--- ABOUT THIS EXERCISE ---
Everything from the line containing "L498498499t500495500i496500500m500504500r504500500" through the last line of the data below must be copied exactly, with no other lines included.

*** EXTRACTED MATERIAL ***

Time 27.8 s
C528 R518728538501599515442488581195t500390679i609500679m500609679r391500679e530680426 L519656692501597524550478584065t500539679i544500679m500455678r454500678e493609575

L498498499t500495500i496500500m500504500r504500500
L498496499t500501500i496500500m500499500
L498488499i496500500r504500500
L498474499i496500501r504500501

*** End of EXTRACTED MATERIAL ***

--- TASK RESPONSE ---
L498498499t500495500i496500500m500504500r504500500
L498496499t500501500i496500500m500499500
L498488499i496500500r504500500
L498474499i496500501r504500501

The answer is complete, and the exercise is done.